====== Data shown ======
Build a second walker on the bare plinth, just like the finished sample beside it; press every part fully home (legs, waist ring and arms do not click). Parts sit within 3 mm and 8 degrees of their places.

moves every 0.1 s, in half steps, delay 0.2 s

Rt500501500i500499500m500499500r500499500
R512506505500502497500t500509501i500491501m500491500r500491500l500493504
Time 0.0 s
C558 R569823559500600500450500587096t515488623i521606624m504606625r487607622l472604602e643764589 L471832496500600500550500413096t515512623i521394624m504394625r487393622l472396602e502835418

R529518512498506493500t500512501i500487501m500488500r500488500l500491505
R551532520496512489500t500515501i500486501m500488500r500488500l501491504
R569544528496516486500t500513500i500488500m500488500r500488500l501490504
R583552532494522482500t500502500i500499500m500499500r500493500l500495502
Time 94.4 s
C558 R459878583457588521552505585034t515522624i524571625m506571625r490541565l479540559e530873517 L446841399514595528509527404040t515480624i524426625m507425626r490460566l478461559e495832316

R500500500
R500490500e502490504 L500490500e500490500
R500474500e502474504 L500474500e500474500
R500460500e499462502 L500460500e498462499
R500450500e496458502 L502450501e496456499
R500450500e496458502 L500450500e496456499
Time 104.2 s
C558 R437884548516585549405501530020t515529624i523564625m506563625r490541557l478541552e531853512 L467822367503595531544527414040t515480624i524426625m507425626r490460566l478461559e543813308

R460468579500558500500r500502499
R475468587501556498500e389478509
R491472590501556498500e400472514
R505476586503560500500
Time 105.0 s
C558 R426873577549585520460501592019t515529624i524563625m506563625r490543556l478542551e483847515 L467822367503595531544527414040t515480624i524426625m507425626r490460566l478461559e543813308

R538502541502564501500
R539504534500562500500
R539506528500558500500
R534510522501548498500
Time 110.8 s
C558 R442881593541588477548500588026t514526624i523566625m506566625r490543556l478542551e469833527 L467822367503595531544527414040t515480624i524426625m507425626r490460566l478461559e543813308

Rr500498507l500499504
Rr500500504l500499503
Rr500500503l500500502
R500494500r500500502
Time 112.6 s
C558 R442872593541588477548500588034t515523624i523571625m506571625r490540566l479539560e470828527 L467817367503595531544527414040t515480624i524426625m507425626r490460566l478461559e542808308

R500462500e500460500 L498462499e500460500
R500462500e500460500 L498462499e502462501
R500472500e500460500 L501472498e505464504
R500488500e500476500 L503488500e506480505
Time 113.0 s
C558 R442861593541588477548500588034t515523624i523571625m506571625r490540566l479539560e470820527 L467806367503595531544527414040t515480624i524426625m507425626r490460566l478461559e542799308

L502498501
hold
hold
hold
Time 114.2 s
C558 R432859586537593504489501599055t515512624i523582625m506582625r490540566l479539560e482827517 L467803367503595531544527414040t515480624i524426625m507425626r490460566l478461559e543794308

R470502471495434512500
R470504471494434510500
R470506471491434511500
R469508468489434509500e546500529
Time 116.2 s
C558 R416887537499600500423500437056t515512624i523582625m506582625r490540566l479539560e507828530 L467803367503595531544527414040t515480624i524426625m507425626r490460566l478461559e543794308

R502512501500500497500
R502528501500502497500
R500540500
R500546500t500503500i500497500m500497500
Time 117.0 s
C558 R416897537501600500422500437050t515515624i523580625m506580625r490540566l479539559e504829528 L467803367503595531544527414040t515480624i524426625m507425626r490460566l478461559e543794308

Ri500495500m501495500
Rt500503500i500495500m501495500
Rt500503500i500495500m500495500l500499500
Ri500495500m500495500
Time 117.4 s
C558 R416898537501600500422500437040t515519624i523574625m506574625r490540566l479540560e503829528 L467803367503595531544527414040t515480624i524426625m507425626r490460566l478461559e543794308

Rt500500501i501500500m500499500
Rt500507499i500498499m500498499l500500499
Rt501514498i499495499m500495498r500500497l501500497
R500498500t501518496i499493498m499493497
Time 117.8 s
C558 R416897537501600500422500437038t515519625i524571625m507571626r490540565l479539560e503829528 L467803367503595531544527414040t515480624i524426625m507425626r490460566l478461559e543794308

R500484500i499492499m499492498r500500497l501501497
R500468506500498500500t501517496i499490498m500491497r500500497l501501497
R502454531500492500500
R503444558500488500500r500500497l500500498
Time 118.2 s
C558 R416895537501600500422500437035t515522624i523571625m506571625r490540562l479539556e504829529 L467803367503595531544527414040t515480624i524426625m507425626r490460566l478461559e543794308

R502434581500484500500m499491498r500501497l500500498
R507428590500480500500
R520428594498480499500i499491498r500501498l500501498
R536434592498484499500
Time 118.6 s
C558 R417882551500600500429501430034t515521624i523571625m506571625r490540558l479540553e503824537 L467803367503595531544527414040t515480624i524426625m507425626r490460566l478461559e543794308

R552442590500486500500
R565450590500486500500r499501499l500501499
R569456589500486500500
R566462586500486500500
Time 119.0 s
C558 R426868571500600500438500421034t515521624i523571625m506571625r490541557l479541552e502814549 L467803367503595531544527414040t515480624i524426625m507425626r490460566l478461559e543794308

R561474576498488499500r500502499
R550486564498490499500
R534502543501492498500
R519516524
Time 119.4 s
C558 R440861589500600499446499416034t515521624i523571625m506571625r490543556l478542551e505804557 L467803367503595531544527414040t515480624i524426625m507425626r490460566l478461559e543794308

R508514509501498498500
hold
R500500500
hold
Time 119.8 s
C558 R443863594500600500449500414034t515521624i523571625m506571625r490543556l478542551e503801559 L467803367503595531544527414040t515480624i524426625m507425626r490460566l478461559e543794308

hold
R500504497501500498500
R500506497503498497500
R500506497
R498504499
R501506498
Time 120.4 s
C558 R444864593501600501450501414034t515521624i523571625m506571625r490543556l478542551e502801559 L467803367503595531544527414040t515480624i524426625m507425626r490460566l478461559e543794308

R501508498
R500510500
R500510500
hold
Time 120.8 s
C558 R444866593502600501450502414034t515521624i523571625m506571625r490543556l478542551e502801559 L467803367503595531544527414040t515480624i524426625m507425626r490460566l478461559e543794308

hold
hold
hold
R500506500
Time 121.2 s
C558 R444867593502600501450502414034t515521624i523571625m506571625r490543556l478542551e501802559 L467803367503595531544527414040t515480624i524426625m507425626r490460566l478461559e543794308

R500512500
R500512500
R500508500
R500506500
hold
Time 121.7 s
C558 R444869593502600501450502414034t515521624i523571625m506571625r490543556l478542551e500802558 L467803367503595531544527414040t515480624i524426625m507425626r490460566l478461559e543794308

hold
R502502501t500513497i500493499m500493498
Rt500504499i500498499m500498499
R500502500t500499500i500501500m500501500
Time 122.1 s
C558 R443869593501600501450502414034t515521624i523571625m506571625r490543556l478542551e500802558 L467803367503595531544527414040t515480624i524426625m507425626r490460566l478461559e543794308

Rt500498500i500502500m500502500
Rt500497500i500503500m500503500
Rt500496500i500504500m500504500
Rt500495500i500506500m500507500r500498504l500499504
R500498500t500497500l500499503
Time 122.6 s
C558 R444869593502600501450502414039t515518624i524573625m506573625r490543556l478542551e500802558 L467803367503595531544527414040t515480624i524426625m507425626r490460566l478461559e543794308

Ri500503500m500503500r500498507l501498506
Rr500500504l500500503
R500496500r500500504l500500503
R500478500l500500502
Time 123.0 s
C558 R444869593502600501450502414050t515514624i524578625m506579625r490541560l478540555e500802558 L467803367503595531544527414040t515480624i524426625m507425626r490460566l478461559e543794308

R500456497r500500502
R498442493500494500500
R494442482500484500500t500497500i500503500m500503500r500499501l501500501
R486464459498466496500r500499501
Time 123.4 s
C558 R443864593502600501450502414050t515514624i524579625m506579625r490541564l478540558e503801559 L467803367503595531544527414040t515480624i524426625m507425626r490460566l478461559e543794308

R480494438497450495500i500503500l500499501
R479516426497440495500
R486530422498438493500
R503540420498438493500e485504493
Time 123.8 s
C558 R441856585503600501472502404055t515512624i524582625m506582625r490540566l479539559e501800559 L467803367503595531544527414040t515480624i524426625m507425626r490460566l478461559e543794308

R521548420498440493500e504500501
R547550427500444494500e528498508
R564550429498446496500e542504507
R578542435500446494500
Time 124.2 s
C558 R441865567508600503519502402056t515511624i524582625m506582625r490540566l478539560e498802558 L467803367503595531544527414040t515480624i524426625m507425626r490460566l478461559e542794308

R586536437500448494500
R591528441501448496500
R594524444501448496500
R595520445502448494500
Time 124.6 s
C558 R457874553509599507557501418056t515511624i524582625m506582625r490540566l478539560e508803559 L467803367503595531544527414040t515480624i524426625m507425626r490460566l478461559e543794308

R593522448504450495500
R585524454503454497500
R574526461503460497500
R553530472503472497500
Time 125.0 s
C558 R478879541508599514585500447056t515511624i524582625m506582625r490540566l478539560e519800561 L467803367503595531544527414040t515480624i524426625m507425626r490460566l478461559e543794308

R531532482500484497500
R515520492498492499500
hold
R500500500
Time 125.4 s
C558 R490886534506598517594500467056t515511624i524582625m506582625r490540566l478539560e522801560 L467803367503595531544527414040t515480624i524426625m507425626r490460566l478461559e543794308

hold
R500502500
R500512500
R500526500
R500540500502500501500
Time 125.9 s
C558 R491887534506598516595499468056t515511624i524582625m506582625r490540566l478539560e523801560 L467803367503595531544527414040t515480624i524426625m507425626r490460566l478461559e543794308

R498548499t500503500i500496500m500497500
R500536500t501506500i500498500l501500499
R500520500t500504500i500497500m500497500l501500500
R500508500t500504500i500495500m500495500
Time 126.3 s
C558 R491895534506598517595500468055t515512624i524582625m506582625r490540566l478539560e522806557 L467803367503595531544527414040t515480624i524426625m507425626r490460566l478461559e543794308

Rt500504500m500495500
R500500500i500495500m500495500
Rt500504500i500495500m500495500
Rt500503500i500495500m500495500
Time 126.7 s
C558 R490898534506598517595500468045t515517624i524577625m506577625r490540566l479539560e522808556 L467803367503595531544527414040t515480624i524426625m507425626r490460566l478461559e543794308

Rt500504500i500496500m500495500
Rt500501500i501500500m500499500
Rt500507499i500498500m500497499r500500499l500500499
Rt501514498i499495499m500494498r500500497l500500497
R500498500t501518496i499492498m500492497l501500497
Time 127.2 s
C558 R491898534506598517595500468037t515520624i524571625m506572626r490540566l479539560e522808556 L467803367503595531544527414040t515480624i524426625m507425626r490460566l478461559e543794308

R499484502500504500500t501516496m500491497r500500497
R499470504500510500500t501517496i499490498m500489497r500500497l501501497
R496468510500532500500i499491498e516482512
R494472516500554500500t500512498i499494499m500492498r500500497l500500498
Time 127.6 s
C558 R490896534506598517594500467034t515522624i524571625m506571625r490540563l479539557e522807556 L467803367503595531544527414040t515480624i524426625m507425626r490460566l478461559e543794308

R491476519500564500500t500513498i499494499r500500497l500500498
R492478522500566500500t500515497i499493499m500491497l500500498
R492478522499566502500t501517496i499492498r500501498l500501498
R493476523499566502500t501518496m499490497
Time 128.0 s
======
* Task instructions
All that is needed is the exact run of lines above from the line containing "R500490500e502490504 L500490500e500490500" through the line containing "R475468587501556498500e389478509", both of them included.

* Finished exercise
R500490500e502490504 L500490500e500490500
R500474500e502474504 L500474500e500474500
R500460500e499462502 L500460500e498462499
R500450500e496458502 L502450501e496456499
R500450500e496458502 L500450500e496456499
Time 104.2 s
C558 R437884548516585549405501530020t515529624i523564625m506563625r490541557l478541552e531853512 L467822367503595531544527414040t515480624i524426625m507425626r490460566l478461559e543813308

R460468579500558500500r500502499
R475468587501556498500e389478509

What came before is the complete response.